Догнал я их, пошли мы дальше. Послал я жениха за одежей, а мы с Эминой сели аккурат над самым Девленом дожидаться, покуда он одежу эту принесет. Уставилась на меня Эмина и говорит:
— Зачем позволяешь слюнтяю этому меня обслюнявливать? Не надо мне такого мужа. Скорее руки на себя наложу? а в Девлен не пойду!
— Пойдешь, — говорю, — нельзя не пойти. Мне за тебя деньги плочены!
— Коли в деньгах дело, — Эмина мне в ответ, — мой брат тебя с ног до головы золотыми засыплет, только отпусти ты меня!
— Уговор, — втолковываю ей, — дороже денег. Не миновать тебе в Девлен идти.
— С тобой, — говорит, — не только в Девлен, на край света пойду, а с ним — ни в жисть!

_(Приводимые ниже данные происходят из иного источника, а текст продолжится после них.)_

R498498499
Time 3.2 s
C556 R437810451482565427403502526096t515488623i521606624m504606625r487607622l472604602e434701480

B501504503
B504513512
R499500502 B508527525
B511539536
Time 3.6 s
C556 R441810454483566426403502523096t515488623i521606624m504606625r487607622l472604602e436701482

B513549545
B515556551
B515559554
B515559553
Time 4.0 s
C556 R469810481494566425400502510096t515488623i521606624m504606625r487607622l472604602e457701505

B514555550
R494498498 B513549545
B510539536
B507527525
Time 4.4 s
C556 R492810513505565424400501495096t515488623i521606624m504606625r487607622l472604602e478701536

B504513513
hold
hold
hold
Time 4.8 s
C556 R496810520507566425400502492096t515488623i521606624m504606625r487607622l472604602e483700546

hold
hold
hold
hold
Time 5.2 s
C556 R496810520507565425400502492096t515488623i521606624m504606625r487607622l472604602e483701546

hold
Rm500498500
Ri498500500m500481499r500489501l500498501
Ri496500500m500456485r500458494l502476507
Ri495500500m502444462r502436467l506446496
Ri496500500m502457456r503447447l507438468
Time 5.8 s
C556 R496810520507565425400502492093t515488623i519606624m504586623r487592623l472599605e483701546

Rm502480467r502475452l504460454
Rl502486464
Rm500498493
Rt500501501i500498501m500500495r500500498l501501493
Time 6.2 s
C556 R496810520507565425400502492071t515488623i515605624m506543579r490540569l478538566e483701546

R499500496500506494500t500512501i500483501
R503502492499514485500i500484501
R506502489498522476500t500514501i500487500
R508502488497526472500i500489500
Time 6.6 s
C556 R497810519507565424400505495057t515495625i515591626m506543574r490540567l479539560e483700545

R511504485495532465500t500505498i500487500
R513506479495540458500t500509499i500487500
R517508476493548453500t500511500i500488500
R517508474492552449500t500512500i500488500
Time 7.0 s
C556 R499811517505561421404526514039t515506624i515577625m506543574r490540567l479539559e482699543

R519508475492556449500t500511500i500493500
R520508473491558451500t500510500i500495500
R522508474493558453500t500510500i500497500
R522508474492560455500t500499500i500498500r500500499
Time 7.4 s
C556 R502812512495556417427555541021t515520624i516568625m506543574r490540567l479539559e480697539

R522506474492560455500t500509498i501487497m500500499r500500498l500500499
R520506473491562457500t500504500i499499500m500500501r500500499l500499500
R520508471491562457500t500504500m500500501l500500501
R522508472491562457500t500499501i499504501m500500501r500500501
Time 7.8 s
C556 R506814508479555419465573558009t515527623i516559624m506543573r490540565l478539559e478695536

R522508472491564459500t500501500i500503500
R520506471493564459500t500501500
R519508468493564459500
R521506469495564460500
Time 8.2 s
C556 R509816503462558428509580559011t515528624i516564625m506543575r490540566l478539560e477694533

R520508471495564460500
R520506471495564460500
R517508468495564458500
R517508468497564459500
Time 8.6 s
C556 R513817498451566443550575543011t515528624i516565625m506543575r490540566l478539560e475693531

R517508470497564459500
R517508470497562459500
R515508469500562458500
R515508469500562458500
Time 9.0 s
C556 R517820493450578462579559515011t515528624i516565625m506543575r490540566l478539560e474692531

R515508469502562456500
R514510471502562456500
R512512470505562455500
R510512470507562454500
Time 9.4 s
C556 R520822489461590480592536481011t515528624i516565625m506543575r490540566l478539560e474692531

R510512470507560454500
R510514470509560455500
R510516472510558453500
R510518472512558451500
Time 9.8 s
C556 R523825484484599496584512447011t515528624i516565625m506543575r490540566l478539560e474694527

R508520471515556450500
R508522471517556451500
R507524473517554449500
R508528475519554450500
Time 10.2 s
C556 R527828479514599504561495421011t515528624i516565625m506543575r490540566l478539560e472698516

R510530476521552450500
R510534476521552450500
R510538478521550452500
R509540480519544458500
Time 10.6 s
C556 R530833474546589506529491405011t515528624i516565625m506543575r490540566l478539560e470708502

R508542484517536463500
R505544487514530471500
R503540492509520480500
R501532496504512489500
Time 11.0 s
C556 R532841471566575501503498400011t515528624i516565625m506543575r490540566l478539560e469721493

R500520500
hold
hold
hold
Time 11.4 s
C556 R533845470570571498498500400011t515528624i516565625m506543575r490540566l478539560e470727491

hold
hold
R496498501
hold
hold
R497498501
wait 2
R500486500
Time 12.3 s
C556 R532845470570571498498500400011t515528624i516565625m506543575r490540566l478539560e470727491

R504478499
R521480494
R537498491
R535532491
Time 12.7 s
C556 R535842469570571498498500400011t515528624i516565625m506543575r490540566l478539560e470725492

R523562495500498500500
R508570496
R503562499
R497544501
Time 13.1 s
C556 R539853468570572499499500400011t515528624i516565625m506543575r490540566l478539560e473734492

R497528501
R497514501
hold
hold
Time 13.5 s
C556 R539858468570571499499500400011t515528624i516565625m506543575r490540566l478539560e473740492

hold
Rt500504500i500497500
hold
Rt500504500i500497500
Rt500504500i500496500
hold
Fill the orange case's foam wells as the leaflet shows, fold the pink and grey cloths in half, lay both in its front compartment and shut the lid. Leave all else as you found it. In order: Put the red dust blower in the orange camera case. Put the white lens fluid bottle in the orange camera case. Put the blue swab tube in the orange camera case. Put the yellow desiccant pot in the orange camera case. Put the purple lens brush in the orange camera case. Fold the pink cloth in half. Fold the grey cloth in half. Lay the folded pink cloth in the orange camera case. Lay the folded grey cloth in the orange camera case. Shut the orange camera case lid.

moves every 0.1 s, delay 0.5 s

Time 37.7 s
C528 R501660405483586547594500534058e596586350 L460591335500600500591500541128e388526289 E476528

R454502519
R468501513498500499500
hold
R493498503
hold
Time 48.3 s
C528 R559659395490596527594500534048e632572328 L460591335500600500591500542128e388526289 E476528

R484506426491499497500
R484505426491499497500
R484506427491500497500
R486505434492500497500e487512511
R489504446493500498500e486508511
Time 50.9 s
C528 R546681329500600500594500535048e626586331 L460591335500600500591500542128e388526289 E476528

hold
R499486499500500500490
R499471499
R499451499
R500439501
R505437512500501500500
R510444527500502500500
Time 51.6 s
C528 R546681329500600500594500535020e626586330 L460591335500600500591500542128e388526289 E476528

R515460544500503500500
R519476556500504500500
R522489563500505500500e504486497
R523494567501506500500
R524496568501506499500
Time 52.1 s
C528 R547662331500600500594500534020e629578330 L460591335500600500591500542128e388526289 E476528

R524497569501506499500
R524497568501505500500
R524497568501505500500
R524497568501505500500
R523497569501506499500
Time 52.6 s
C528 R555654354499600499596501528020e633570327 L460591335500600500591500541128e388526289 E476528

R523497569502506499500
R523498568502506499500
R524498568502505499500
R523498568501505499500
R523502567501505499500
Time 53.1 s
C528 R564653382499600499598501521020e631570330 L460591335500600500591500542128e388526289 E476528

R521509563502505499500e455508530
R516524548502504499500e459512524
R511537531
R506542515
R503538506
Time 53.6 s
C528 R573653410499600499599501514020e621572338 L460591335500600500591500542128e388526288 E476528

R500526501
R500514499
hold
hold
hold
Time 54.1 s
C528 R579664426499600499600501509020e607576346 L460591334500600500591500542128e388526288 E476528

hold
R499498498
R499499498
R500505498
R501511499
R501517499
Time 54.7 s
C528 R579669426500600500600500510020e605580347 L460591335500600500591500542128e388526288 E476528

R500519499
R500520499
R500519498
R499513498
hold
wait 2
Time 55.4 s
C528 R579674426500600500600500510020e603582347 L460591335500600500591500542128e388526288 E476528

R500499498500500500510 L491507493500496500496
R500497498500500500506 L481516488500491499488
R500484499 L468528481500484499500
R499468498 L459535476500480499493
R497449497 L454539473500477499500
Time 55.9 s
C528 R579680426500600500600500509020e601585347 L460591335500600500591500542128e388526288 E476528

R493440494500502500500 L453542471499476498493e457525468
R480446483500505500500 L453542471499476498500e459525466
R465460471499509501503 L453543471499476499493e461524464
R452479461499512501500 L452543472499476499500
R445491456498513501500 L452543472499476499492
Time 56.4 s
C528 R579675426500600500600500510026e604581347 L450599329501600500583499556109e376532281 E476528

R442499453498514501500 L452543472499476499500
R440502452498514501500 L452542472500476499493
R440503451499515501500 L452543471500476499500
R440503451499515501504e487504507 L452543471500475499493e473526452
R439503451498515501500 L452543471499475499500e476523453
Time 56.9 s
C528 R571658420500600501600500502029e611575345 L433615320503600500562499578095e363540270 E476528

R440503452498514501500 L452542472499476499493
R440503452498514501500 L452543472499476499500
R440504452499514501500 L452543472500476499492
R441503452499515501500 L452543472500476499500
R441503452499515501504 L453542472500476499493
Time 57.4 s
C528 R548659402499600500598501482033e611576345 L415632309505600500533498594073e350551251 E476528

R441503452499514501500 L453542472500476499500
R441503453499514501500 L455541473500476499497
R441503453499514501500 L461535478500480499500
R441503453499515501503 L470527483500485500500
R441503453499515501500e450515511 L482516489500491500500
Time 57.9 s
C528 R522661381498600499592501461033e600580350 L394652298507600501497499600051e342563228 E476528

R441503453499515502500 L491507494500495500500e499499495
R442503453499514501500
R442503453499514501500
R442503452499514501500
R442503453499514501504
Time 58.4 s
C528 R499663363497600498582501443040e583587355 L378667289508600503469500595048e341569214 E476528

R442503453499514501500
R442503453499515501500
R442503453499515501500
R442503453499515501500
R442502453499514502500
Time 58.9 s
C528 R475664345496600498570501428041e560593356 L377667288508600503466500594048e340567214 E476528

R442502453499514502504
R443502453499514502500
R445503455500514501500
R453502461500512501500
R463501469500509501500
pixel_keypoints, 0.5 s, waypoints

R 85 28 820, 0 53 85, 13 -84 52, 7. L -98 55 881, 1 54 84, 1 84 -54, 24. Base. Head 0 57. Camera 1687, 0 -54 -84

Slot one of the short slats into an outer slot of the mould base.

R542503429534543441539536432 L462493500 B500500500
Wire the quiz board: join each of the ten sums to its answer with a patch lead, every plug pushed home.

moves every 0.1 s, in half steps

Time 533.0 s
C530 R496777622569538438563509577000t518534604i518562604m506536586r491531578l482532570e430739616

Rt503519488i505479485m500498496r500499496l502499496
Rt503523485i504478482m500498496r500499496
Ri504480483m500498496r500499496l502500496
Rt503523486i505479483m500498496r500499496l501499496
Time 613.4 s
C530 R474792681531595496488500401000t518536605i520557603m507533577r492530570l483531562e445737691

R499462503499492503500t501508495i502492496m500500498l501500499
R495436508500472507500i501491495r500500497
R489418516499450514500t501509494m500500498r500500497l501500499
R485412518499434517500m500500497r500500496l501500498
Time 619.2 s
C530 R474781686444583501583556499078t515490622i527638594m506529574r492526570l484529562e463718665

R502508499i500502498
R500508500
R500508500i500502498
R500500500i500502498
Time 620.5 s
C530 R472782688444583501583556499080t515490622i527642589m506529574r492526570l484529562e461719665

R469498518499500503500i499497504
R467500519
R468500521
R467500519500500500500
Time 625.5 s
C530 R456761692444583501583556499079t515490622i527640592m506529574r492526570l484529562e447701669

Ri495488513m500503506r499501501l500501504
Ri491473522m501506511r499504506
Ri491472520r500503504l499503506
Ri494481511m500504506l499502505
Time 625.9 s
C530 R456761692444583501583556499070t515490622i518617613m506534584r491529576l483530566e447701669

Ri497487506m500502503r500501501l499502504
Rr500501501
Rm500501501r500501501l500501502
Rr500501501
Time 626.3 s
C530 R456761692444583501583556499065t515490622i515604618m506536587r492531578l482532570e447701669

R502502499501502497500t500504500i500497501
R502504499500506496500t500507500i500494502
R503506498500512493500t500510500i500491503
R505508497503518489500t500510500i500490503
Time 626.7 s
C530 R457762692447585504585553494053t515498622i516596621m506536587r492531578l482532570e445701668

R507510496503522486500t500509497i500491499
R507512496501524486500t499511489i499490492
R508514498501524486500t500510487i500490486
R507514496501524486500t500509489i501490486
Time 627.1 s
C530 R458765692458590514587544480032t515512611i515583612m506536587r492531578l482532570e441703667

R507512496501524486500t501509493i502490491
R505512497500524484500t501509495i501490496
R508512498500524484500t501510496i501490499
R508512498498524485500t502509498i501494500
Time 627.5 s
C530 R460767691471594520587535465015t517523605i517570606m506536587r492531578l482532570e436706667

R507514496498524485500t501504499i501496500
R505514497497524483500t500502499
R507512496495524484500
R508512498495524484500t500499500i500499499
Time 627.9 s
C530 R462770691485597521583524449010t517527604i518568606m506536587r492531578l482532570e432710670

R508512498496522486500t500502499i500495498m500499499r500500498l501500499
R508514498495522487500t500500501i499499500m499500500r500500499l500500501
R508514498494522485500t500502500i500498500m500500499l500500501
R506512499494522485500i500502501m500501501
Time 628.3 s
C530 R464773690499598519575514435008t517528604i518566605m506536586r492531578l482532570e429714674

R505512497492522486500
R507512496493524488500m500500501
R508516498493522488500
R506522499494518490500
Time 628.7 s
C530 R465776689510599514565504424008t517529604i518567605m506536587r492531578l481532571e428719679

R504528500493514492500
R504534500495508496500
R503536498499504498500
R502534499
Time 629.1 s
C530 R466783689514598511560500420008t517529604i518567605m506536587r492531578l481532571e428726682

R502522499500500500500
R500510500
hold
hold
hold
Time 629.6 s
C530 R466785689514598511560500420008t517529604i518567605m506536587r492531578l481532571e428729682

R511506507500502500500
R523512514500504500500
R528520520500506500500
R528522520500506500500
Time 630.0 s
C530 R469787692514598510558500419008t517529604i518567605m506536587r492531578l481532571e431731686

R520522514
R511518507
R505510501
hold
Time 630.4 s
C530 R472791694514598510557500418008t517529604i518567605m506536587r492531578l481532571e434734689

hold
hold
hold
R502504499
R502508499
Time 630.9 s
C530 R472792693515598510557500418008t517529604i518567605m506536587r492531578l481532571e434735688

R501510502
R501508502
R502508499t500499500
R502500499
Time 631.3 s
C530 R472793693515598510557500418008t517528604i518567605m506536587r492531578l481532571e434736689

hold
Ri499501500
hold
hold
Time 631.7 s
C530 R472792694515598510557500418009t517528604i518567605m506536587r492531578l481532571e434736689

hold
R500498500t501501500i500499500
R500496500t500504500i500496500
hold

Ишь ты, куда дело-то повернуло! У меня, правда, дома своя баба была, да разве этой чета? Эта бела, как сметана, глаза точно нож в сердце вонзаются, а грудь, брат ты мой, ну — печь горячая: тесто кидай, хлеб пеки да ешь!
— Согласен? — спрашивает. — Вот она я!
И тогда — ох, сладок грех! — опрокинул я ее на одном краю поляны, а опамятовались мы аж на другом краю. Ни единой травинки, скажу я тебе, непримятой не осталось! Пока что, думаю я, все любо-дорого, а дальше как быть? Взять ее за себя — ремесло свое опозорить. Не взять — ранить ее в самое еердце! Она почуяла, что засомневался я.
— С тобой, значит, пойду? — спрашивает, а глазищами так и сверлит. В самое нутро мое вонзилась, проклятая баба! Дброго бы я дал в такую минуту, чтоб два сердца иметь — одно, значит, чтоб честь соблюсти, другое — для утехи, а оно, неладное, всего ведь одно! Хоть рассеки его, хоть пополам разорви — все равно одно и есть!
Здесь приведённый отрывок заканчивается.